The various forms of organization are established by state law. There are a wide variety of business organizations recognized by the states. For example, a popular form of organization is the Limited Liability Company (LLC). The LLC is a state designation. At the federal level, an LLC is taxed as a partnership. If the LLC so chooses, it can be taxed as a corporation at the federal level. While there are a variety of designations at the state level, for federal tax purposes there are only 6 forms of business organizations:
- Sole Proprietor (1040 Schedule C),
- Corporation (1120),
- Partnership (1065),
- S-Corporation (1120S),
- Trust (1041), and
- Non-profit organization (990)
Sole proprietors are unincorporated businesses. They are also called independent contractors, consultants, or freelancers. There are no forms you need to fill out to start this type of business. The only thing you need to do is report your business income and expenses on your Form 1040 Schedule C. This is the easiest form of business to set up, and the easiest to dissolve. (An LLC with only a single shareholder, a so-called single-member LLC, is taxed as a sole proprietor on a Schedule C.)
Corporations are incorporated businesses. Every form of business besides the sole proprietor is considered a separate entity, and this often provides a measure of legal and financial protection for the shareholders. The shareholders of corporations have limited liability protection, and corporations have full discretion over the amount of profits they can distribute or retain. Corporations are presumed to be for-profit entities, and as such they can have an unlimited number of years with losses. Corporations must have at least one shareholder.

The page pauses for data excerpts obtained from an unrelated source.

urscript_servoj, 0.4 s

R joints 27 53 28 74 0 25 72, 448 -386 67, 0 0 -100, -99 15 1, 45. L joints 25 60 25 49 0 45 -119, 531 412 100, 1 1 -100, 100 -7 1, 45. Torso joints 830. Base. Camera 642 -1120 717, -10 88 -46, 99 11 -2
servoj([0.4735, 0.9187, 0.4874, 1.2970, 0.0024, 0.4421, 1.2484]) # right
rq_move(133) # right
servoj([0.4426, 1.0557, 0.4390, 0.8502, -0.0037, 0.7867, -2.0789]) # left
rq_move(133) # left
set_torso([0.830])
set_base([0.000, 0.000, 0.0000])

Partnerships are unincorporated businesses. Like corporations, partnerships are separate entities from the shareholders. Unlike corporations, partnerships must have at lease one General Partner who assumes unlimited liability for the business. Partnerships must have at least two shareholders. Partnerships distribute all profits and losses to their shareholders without regard for any profits retained by the business for cash flow purposes. (LLCs are taxed as partnerships, unless they choose to be taxed as corporations.)
S-Corporations have features similar to a partnership. An S-corporation must have at least one shareholder, and cannot have more than 100 shareholders. If any shareholder provides services to the business, the S-Corp must pay that shareholder a reasonable salary. This salary is a separate payment from distributions of profits or losses.
Trusts are usually formed upon the death of an individual and are designed to provide continuity of the investments and business activities of the deceased individual. We will not discuss trusts further.
Nonprofits are corporations formed for a charitable, civic, or artistic purpose. Nonprofits are generally exempt from federal and state taxation on their income, and so they are often called "exempt organizations." Nonprofits have substantial responsibilities for reporting their activities, income, and assets to ensure that they are in compliance with federal and state laws governing charities. For additional information on starting, managing, and developing a not-for-profit organization, see the About.com Guide to Nonprofits.
As mentioned above, sole proprietors, S-corporations, and partnerships are taxed at the shareholder level. Corporations, however, are taxed at the corporate level.